Embedded Control Systems Design

Definition

An operating system is a computer program that manages the hard and software resources of a computer. It provides the interface between application programs and the system hardware. In general, an OS for embedded control systems has the following responsibilities: Task management and scheduling, interrupt servicing, inter process communication and memory management. These detailed topics will be discussed later on, as we first start with a more general approach of operating systems.

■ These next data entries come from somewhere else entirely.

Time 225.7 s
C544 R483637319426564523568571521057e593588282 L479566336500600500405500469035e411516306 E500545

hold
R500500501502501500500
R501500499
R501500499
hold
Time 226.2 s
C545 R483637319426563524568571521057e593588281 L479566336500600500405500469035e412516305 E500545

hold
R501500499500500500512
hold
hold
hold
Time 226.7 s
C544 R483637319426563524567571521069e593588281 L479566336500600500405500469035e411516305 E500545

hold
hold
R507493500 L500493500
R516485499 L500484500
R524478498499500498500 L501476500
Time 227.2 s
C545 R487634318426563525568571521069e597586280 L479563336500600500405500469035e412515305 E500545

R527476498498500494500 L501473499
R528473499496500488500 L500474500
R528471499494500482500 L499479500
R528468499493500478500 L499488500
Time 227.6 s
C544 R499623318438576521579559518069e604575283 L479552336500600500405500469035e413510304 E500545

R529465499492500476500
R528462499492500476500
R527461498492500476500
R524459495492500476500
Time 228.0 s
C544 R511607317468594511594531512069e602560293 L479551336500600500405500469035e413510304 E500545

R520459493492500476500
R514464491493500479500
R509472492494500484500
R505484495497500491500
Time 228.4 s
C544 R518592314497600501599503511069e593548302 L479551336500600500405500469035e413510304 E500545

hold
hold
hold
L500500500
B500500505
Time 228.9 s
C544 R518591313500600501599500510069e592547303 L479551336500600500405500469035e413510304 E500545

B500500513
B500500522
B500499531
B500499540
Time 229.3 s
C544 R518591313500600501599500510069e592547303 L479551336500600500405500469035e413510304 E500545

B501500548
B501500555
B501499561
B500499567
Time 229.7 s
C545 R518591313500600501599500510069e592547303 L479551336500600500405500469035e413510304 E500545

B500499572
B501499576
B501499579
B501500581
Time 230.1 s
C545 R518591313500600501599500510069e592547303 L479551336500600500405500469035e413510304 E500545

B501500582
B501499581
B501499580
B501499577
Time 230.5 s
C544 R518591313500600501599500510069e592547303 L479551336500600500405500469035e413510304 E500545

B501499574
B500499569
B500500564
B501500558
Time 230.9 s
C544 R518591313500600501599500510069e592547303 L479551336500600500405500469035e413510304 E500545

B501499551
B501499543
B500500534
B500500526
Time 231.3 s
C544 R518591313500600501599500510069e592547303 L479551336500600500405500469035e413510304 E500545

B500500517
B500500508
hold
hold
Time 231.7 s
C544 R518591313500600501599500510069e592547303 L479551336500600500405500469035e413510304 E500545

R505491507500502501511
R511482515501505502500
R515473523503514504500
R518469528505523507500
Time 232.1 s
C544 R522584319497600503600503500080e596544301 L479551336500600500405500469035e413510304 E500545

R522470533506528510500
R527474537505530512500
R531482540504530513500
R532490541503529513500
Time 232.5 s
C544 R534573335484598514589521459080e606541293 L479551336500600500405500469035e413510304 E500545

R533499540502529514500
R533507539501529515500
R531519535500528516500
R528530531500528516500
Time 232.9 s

Necessity of an operating system

When choosing an operating system for an embedded control system, the first question that should be asked is: Is an operating system really necessary? For simple tasks or systems that only have to do one job, it might be easier and more efficient to create a program that runs directly on the microprocessor, perhaps using a super-loop architecture. An operating system will be needed when the embedded control system has to perform more complex tasks or be able to connect or interface with other devices for example. An operating system will allow for more flexibility. The following list gives an overview of the most common real time operating systems.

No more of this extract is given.